Thursday, January 27, 2011

Does the NSF Have an Oral History Policy?

An independent scholar has been told by a National Science Foundation program officer that if she plans to do oral history she should "speak in the application to the problem of IRB review."

If the NSF is requiring IRB review of oral history, it is out of step with the recent actions other federal agencies, including the Smithsonian, the Army, and the Office for Human Research Protections.

I am not aware of any NSF policy document on this issue, so it is not clear if the program officer's statement represented the NSF position or the officer's personal views.

5 comments:

Anonymous said...

My guess is that program officers have little understanding of the regulations. What they do understand is that when they are processing an award they have to document whether human subjects research is involved or not, whether it is exempt or otherwise, etc. So the PO is probably just looking for an acceptable piece of paper that tells him or her what to tick and provides appropriate CYA. Normally a letter or form from the IRB would accomplish this. Of course if the PO understood the regulations he or she would know that the regs are silent on how an activity is determined to not involve human subjects research or meets the requirements for exemption--although NSF may require this come from an IRB. This is problematic for independent researchers involved in an activity where there is no institutional involvement. If there was an institution involved in the activity then he or she could just sign an independent investigator agreement, have the institution's IRB write a letter stating that the activity doesn't involve human subjects research because, presumably in this case, the activity isn't a "systematic investigation, including research development, testing and evaluation, designed to develop or contribute to generalizable knowledge". My guess is that the fact that the activity involves oral history is irrelevant.
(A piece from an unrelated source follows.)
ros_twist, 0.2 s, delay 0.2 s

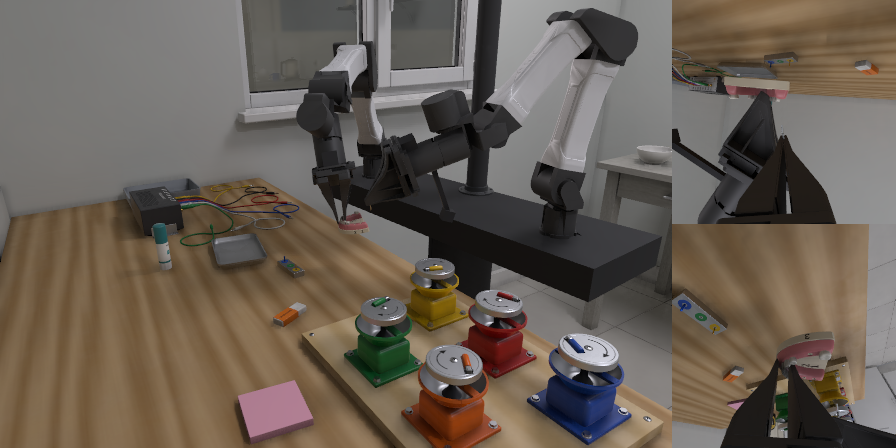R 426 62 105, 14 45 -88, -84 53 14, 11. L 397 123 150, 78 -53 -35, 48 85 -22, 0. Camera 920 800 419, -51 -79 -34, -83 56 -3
They don't care what you call it; they just want their paperwork.

Anonymous said...

Looking at her original post again, she appears to be in the application submission stage. I think she just needs to make a case in the application that the activity isn't HSR because it doesn't meet the regulatory definition of research. She'll need to read the regulations and OHRP guidance and quote appropriate parts (e.g. §46.102(d)) to make a convincing case why this isn't research and why involvement of an IRB is therefore unnecessary. Of course if they decide to fund her, they may still come back and bug her for independent documentation.

Zachary M. Schrag said...

Thank you for these comments.

What is alarming about this case is that the program officer is demanding that the researcher meet a standard without articulating that standard.

Why should an independent scholar speak to the problem of IRB review of oral history any more than she should speak to the problem of IRB review of reading a newspaper? There should be no problem.

As Jerry Menikoff noted in 2009, "In the absence of guidance, people tend to be reluctant to take certain actions out of fear that they are violating the rules. In some instances, important research is not even attempted, all because of a misunderstanding. Guidance could eliminate the misconception and clear the way for research."

Anonymous said...

I wonder if part of the difficulty here might be the slightly ambiguous nature of "oral history". NSF may not regard the simple collecting of oral history as 'science' -- if there is an analysis phase of the proposed research (a 'science' component to the proposal) it might then be subject to IRB approval. Anthropologists ran into this kind of problem with NSF for a long time -- simply collecting data was not necessarily regarded as sufficiently scientific for the cultural anthro program officer who was in place for years. But that's essentially why "oral history" is exempt from IRB review: it's just collecting data.
Certainly our experience with NSF and oral history would lead me to conclude that the policy is something like: "Oral history" is supported by NEH or NEA. If you want NSF support you should go beyond oral history, and at that point you are into an IRB realm.

Zachary M. Schrag said...

I think NSF values oral history more than that. But as an agency, it has not developed a coherent policy about IRB review of oral history.